I have decided to create a new post as now I am considering a deeper issue.

Say if we want to compute $\sqrt{-5}$. If I want to find its principal square root then I can use phasor arithmetic as follows: $\sqrt{-5}=\sqrt{5 \angle 180}=\sqrt{5}\angle 90 = \sqrt{5} \; \mathrm{i}$. This agrees with the definition namely (see ):

If $z=r\: \mathrm{e}^{\psi \mathrm{i}}$ with $-\pi < \psi \leq \pi$, then the principal square root of $z$ is defined as $\sqrt{z}=\sqrt{r}\: \mathrm{e}^{\frac{\psi \mathrm{i}}{2}}$.

And we also have the definition that the other square root is simply $-1$ times the principal square root. So for $\sqrt{-5}$, we have the principal square root as $\sqrt{5} \; \mathrm{i}$ and the other root as $-\sqrt{5} \; \mathrm{i}$. This is OK as $-\sqrt{5} \; \mathrm{i} \times -\sqrt{5} \; \mathrm{i} = \sqrt{5}\angle 270 \times \sqrt{5}\angle 270 = 5\angle 540 = 5\angle 180 = -5$.
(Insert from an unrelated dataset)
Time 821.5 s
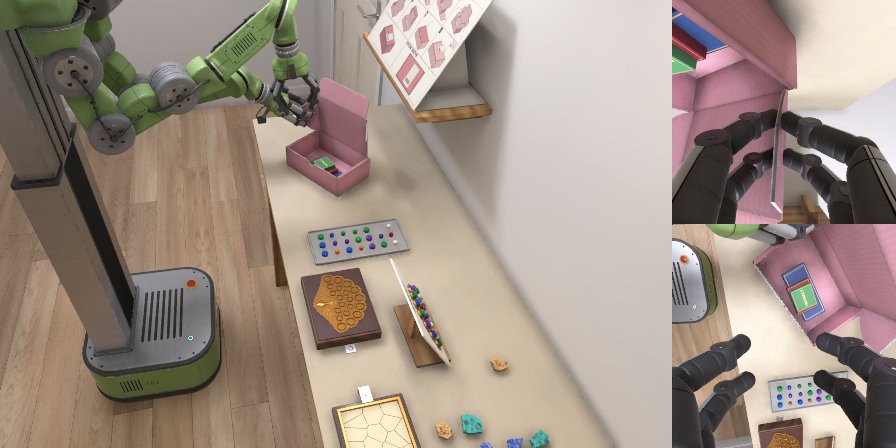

Now let's consider two intricate cases

  1. $\sqrt{{-1}\times{-1}}=\sqrt{1 \angle 180 \times 1 \angle 180}= \sqrt{1 \angle 360}=\sqrt{1 \angle (360-360)}= 1\angle 0 = 1$ (as the principal square root).
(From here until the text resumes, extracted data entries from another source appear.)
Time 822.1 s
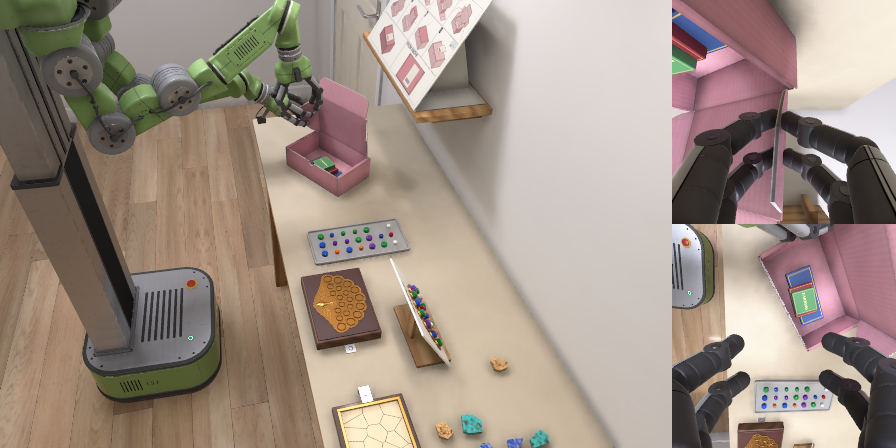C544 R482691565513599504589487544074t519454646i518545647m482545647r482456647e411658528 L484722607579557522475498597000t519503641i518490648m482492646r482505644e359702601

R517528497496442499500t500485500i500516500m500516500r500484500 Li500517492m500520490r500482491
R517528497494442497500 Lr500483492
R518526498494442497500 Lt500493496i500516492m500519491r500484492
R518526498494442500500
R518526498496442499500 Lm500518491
  2. $\sqrt{\frac{1}{-1}}=\sqrt{\frac{1 \angle 0}{1 \angle 180}}=\sqrt{1 \angle -180} = \sqrt{1 \angle (-180+360)}= \sqrt{1 \angle 180}= 1 \angle 90 = \mathrm{i}$ (as the principal square root).

In regard with the above two cases, can we say that another root of $\sqrt{{-1}\times{-1}}$ is $-1$ ( i.e. -ve of the principal square root) and that another root of $\sqrt{\frac{1}{-1}}$ is $-\mathrm{i}$ (i.e -ve of the principal square root)?

If we check:

For, $\sqrt{{-1}\times{-1}}$ having a second root as $-1$, we have on squaring, $1\angle 180 \times 1\angle 180 = 1\angle 360 = 1\angle 0 = 1$. This is equivalent to squaring the principal square root i.e. $1$ to give also $1$.

For $\sqrt{\frac{1}{-1}}$ having a second root as $-\mathrm{i}$ we have on squaring, $-\mathrm{i} \times -\mathrm{i} = 1\angle 270 \times 1\angle 270 = 1\angle 540 = 1\angle 180 = -1$. This is equivalent to squaring the principal square root i.e. $\mathrm{i}$ to give also $-1$.

So $\sqrt{{-1}\times{-1}} = 1 \; \text{(principal root)} \; \mathrm{or} \; -1$ and $\sqrt{\frac{1}{-1}} = \mathrm{i} \; \text{(principal root)} \; \mathrm{or} \; -\mathrm{i}$. Is this correct?

Thanks a lot...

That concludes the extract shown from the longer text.